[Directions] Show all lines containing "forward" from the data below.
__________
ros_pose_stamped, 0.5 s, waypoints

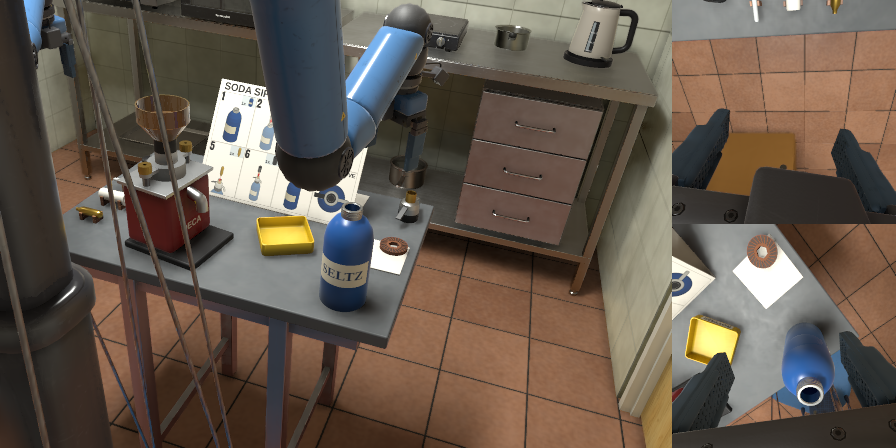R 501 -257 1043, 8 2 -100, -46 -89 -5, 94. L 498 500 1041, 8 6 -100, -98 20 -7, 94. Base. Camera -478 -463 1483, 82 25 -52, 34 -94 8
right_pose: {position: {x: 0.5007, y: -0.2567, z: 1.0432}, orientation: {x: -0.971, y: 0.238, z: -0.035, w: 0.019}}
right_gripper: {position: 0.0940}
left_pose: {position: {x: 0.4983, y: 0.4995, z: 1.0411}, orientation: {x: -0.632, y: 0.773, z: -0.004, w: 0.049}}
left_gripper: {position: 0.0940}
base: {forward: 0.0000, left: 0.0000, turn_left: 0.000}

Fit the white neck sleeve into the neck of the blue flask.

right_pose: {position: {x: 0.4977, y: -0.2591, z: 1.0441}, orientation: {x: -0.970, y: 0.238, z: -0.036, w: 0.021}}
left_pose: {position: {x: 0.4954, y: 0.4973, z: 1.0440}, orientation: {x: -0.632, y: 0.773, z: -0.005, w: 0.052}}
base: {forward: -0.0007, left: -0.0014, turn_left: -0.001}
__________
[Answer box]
base: {forward: 0.0000, left: 0.0000, turn_left: 0.000}
base: {forward: -0.0007, left: -0.0014, turn_left: -0.001}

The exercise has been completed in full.